4 minute read

AI & Customer Experience

AI & CUSTOMER EXPERIENCE: HOW COVID-19 HAS TRANSOFRMED CUSTOMER SERVICE

Artificial Intelligence and Customer Experience: How COVID-19 has transformed Customer Service

Advertisement

The COVID-19 pandemic has prompted significant growth in the use of artificial intelligence in customer service - an area that was already well on its way to becoming a norm, writes Pranay Jain, co-founder of Enterprise Bot

Do you remember the times of calling up an airline, a bank, or your insurance company only to sit on hold for upward of an hour as you slowly moved up the ladder of priority, repeatedly told by a robotic, pre-recorded voice that “your call is important to us, please stay on the line?” AI in machine learning is slowly changing this experience.

While we have certainly moved away from the over-hyped idea that AI would solve every customer experience problem, there is certainly a much clearer understanding of what it can do: • Solve 60% of the queries coming into a contact centre, most of which are repetitive but extremely expensive and time-consuming. • Using big data to highlight issues in service and helping the company improve its offering. • Proactively notify customers of issues who are likely to face similar problems based on automated clustering and prediction, to reduce the volume of inbound calls When an agent is in conversation it can provide the agent with response suggestions in terms of both content and tone to help improve customer experience.

These changes don’t mean that AI will replace customer support agents. Still, we’re moving into a new paradigm of the knowledge worker, where the agent can focus on bigger issues and is assisted by “smart knowledge” provided by the AI while also directly resolving the repetitive queries that take up so much of a customer service agent’s time.

With further improvements in AI we will continue to see a better and more customer-centric future with faster resolution times.

Small and medium enterprises (SMEs) have generally shied away from AI assistance in customer support, in part because of a fear that setting up those systems is too complicated and expensive. Until recently, a reliable and useful AI system would cost anywhere from $150,000-$300,000, making it prohibitive for most SMEs. There now exists “pre-trained” models, that allow for businesses

to quickly deploy an effective AI customer service assistant. Companies can now utilise powerful AI by simply selecting the skills they want to train it with from a menu. This is why there has been such a visible uptick in conversational AI becoming a larger part of all enterprises, big and small.

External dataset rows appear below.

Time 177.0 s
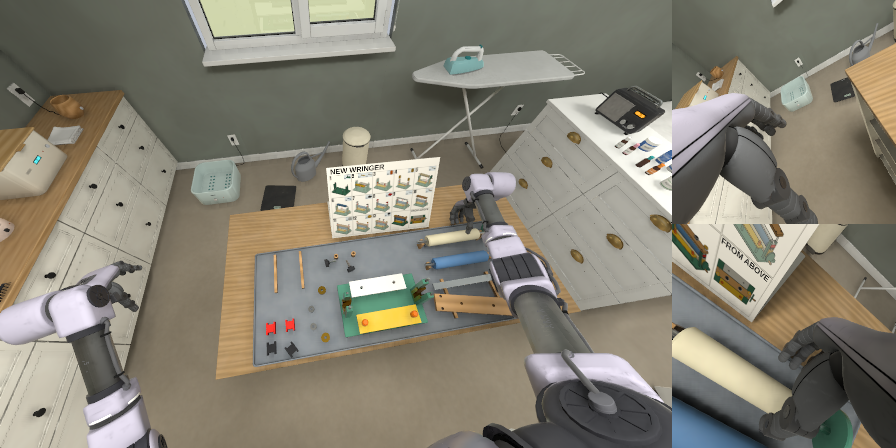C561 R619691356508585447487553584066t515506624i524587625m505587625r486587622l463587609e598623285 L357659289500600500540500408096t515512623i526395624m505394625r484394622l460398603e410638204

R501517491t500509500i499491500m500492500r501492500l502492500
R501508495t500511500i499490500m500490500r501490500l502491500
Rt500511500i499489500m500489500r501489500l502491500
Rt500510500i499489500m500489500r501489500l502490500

COVID-19 Accelerates Change

COVID-19 has created challenges for all industries, but insurance has been hit particularly hard. Customer support has seen incredibly high demand, with anxious customers presenting complex queries alongside cost pressures that have forced companies to make staff reductions. This has made service wait times even longer, with some companies stopping all phone communication and only operating through email to allow time to deal with the surge in activity. In reality, in times of high customer anxiety this is counterproductive.

AI has proven essential in helping overwhelmed companies. COVID-19 has prompted an acceleration in the adoption of AI in customer service, allowing organisations to provide relevant information to their customers quickly, 24/7, without hurting the bottom line.

Fueling Change in Customer Service Strategy

In the past, customer service strategy was focused entirely on a human approach of devoting efforts towards peak times as well as the retraining of resources. With the rise of AI, customer agents have developed greater specialisation and can handle the most complicated issues, while AI deals with repetitive problems. Customer service strategy has also taken further notice of the need to get a more in-depth, easier integration into the IT landscape as it becomes clear that AI alone is not enough and a holistic approach is the best way to ensure success.

This has significantly increased cross-department communication and strategy to ensure that all parts of the business work together to provide a better customer experience.

Data Privacy and Security With AI

One key consideration is data privacy and security when dealing with conversational AI. There have been several high-profile hacks. Notably, Ticketmaster’s conversational AI was hacked, and millions of people had their credit card information stolen. It’s critical that all data must be encrypted and the highest level of security ensured to keep the entire ecosystem safe. This is made more complicated by GDPR, which has strict requirements around what data can be used to train the AI system as well as long that data can be retained.

It’s essential for enterprises to understand and build the right policies to ensure they work with AI in a GDPR-compliant and secure way. Further, it’s important to understand the biases in AI models and ensure that data is well filtered and audited.

The Future is AI

AI continues to improve and has proven to be a vital help to providing the quality customer experience that clients expect. It’s not just for the big corporations anymore, it’s readily accessible for SMEs who want to provide top-quality customer service with quick response rates.